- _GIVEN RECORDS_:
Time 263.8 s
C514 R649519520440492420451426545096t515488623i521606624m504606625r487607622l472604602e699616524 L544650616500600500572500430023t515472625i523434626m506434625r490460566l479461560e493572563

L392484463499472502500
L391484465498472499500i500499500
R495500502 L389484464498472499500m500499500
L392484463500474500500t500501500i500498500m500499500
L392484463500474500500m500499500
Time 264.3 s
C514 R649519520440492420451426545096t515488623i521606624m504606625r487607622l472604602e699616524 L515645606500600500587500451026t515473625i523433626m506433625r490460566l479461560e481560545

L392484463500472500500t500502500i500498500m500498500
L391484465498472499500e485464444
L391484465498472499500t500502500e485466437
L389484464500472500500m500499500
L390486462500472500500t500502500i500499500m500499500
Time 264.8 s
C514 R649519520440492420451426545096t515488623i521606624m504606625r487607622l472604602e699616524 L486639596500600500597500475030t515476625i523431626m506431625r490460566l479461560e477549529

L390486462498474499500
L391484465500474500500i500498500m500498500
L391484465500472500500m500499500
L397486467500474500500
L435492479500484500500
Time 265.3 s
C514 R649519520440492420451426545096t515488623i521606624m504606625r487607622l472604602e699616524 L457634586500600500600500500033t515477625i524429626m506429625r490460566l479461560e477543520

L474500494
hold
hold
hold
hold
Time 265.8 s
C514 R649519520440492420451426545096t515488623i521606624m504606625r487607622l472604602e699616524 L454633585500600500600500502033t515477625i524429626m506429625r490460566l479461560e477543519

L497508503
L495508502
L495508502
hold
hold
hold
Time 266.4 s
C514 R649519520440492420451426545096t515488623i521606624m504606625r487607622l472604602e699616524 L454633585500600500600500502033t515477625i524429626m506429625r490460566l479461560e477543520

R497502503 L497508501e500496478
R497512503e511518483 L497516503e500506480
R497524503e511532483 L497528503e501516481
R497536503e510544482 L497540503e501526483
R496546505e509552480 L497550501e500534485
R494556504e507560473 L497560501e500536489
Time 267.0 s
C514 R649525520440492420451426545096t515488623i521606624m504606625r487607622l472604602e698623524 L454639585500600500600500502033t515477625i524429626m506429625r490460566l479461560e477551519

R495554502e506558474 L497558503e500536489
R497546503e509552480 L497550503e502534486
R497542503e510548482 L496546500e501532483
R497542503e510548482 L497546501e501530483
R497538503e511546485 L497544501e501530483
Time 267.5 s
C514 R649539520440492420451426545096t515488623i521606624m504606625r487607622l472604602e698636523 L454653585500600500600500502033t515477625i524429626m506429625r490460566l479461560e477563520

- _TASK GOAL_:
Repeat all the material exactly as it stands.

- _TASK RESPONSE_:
Time 263.8 s
C514 R649519520440492420451426545096t515488623i521606624m504606625r487607622l472604602e699616524 L544650616500600500572500430023t515472625i523434626m506434625r490460566l479461560e493572563

L392484463499472502500
L391484465498472499500i500499500
R495500502 L389484464498472499500m500499500
L392484463500474500500t500501500i500498500m500499500
L392484463500474500500m500499500
Time 264.3 s
C514 R649519520440492420451426545096t515488623i521606624m504606625r487607622l472604602e699616524 L515645606500600500587500451026t515473625i523433626m506433625r490460566l479461560e481560545

L392484463500472500500t500502500i500498500m500498500
L391484465498472499500e485464444
L391484465498472499500t500502500e485466437
L389484464500472500500m500499500
L390486462500472500500t500502500i500499500m500499500
Time 264.8 s
C514 R649519520440492420451426545096t515488623i521606624m504606625r487607622l472604602e699616524 L486639596500600500597500475030t515476625i523431626m506431625r490460566l479461560e477549529

L390486462498474499500
L391484465500474500500i500498500m500498500
L391484465500472500500m500499500
L397486467500474500500
L435492479500484500500
Time 265.3 s
C514 R649519520440492420451426545096t515488623i521606624m504606625r487607622l472604602e699616524 L457634586500600500600500500033t515477625i524429626m506429625r490460566l479461560e477543520

L474500494
hold
hold
hold
hold
Time 265.8 s
C514 R649519520440492420451426545096t515488623i521606624m504606625r487607622l472604602e699616524 L454633585500600500600500502033t515477625i524429626m506429625r490460566l479461560e477543519

L497508503
L495508502
L495508502
hold
hold
hold
Time 266.4 s
C514 R649519520440492420451426545096t515488623i521606624m504606625r487607622l472604602e699616524 L454633585500600500600500502033t515477625i524429626m506429625r490460566l479461560e477543520

R497502503 L497508501e500496478
R497512503e511518483 L497516503e500506480
R497524503e511532483 L497528503e501516481
R497536503e510544482 L497540503e501526483
R496546505e509552480 L497550501e500534485
R494556504e507560473 L497560501e500536489
Time 267.0 s
C514 R649525520440492420451426545096t515488623i521606624m504606625r487607622l472604602e698623524 L454639585500600500600500502033t515477625i524429626m506429625r490460566l479461560e477551519

R495554502e506558474 L497558503e500536489
R497546503e509552480 L497550503e502534486
R497542503e510548482 L496546500e501532483
R497542503e510548482 L497546501e501530483
R497538503e511546485 L497544501e501530483
Time 267.5 s
C514 R649539520440492420451426545096t515488623i521606624m504606625r487607622l472604602e698636523 L454653585500600500600500502033t515477625i524429626m506429625r490460566l479461560e477563520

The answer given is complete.